As the title suggests, I have a shapefile (.shp) in my Azure Blob Storage container, and I'm trying to read it into my Azure Databricks notebook directly without downloading it into my local drive.
I'm able to read csv files from the Blob Storage, but am running into problems with the shapefile.

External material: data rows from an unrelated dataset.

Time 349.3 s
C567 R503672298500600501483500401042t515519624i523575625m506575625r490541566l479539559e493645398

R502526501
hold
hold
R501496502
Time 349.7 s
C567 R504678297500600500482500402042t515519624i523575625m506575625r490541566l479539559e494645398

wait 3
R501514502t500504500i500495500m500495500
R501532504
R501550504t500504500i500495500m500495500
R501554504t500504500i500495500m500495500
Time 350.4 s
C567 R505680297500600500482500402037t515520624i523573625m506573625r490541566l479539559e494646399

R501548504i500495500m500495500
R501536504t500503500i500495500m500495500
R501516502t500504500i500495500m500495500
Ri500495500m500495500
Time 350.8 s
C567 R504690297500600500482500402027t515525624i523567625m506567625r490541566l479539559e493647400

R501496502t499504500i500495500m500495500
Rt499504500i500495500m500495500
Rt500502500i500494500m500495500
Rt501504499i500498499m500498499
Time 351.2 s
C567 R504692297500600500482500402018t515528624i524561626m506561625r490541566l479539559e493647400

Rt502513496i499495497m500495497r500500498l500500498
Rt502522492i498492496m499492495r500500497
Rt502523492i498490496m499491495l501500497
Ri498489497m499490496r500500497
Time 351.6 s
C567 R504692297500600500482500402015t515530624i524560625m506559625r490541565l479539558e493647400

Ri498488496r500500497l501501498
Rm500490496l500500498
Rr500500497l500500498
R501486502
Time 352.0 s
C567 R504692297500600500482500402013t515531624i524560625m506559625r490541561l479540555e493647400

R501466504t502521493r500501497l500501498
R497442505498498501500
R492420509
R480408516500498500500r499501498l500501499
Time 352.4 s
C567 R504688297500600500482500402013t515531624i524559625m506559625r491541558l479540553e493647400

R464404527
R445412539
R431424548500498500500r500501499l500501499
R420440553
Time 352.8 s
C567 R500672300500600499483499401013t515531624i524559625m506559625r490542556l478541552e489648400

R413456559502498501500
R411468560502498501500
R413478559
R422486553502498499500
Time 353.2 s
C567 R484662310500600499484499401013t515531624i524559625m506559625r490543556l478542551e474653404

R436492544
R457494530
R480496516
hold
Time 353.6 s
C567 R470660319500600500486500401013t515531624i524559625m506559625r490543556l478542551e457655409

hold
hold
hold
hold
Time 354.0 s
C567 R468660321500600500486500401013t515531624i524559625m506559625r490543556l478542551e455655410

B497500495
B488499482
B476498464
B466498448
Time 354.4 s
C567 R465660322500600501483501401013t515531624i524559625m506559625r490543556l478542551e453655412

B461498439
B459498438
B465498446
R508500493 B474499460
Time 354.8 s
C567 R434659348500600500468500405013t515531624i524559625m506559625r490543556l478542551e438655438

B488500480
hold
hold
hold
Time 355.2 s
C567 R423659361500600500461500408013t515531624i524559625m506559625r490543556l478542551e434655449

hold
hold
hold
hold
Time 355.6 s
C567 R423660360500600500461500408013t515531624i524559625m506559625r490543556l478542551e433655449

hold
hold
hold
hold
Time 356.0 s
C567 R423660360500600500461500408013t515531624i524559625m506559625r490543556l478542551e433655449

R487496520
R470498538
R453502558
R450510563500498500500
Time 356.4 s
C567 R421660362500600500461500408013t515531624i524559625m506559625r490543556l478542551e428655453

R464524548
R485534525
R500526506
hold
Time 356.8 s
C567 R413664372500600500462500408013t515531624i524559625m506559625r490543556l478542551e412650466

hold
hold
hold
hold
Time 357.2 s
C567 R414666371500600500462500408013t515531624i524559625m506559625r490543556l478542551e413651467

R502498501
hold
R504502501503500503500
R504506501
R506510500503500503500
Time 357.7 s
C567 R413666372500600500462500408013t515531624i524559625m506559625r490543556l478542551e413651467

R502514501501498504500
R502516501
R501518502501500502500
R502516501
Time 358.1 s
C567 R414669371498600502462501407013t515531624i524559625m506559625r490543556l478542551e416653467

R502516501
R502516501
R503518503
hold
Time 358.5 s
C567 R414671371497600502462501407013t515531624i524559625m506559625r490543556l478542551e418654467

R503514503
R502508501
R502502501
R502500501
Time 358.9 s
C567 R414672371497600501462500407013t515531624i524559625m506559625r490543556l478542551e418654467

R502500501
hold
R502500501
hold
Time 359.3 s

I haven't been able to find a solution in past stackoverflow questions.
Here's the code I'm using:
from io import BytesIO
from azure.storage.blob import BlobClient
blob_data = BlobClient(
account_url=ACCOUNT_URL,
container_name=CONTAINER_NAME,
blob_name=BLOB_NAME,
credential=BLOB_STORAGE_CREDENTIAL,
)
blob_data = blob_data.download_blob().readall()
shapefile = BytesIO(blob_data)
shapefile
This returns <_io.BytesIO at 0x7f1ad4bbbcc0>
.
Subsequently I've tried reading the shapefile with geopandas and Fiona:
# open with gpd
gdf = gpd.read_file(shapefile)
# open with fiona
with fiona.open(shapefile) as shp:
first_feature = next(iter(shp))
print(first_feature)
This gives the error DriverError: '/vsimem/31debcdbc2b0480b9f0567aea3a687d7' not recognized as a supported file format.
Fiona gives a similar error: DriverError: '/vsimem/04e527ecf5324605bdcf3643ea3b4bd2/04e527ecf5324605bdcf3643ea3b4bd2' not recognized as a supported file format.
There doesn't appear to be issues with the file. I've uploaded the shapefile into my Azure Workspace and it read fine from there, but because this file is meant to be used for a workflow on the cloud I can't use this approach.
You can mount your storage account to databricks and read the shapfile(.shp). Below is the shapefile i am having.
Code to mount.
dbutils.fs.mount(
source = "wasbs://<container-name>@<storage-account-name>.blob.core.windows.net",
mount_point = "/mnt/blob/",
extra_configs = {"fs.azure.account.key.<storage-account-name>.blob.core.windows.net":"<Account_key>"})
Using below code you can read it.
gdf = geopandas.read_file("/dbfs/mnt/blob/spatial/samp.shp")
gdf
Here, you can see i prefixed dbfs
to path, geopandas.read_file
checks path from root and it is not in spark context.